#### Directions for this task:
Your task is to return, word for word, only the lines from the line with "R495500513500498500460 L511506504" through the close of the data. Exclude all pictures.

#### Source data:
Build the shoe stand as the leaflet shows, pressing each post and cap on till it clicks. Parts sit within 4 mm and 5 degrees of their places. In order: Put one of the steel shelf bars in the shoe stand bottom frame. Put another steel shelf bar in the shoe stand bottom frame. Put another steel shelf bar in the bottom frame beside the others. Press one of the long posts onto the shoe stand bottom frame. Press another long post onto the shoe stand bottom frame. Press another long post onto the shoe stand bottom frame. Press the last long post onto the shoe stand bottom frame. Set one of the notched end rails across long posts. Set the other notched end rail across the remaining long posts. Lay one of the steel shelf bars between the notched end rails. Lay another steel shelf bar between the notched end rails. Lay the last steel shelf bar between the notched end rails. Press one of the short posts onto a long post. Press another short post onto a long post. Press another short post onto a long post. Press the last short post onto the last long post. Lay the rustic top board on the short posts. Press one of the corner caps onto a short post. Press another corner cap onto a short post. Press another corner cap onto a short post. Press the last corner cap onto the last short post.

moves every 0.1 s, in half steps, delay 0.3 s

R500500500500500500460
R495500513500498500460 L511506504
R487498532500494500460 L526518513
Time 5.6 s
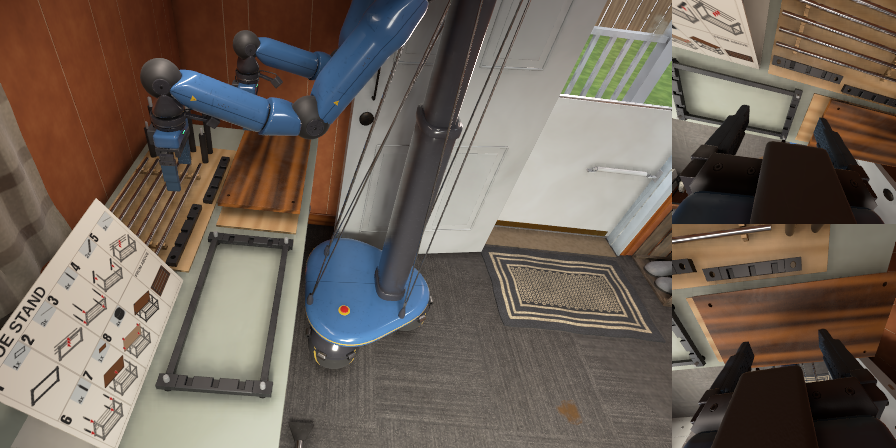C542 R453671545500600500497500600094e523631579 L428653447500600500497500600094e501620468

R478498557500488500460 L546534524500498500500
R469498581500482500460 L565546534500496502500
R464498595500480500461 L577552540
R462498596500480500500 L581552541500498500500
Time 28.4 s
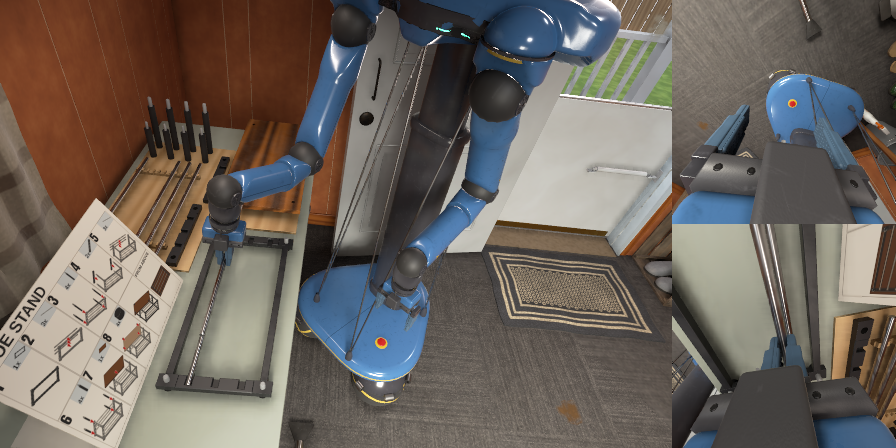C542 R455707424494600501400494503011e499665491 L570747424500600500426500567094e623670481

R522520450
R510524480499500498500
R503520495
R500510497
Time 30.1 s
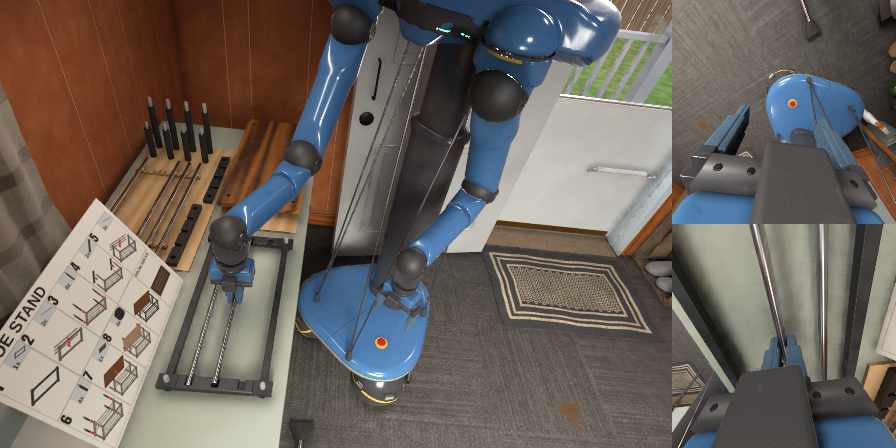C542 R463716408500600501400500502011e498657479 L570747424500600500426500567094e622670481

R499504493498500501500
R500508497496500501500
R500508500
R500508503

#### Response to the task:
R495500513500498500460 L511506504
R487498532500494500460 L526518513
Time 5.6 s
C542 R453671545500600500497500600094e523631579 L428653447500600500497500600094e501620468

R478498557500488500460 L546534524500498500500
R469498581500482500460 L565546534500496502500
R464498595500480500461 L577552540
R462498596500480500500 L581552541500498500500
Time 28.4 s
C542 R455707424494600501400494503011e499665491 L570747424500600500426500567094e623670481

R522520450
R510524480499500498500
R503520495
R500510497
Time 30.1 s
C542 R463716408500600501400500502011e498657479 L570747424500600500426500567094e622670481

R499504493498500501500
R500508497496500501500
R500508500
R500508503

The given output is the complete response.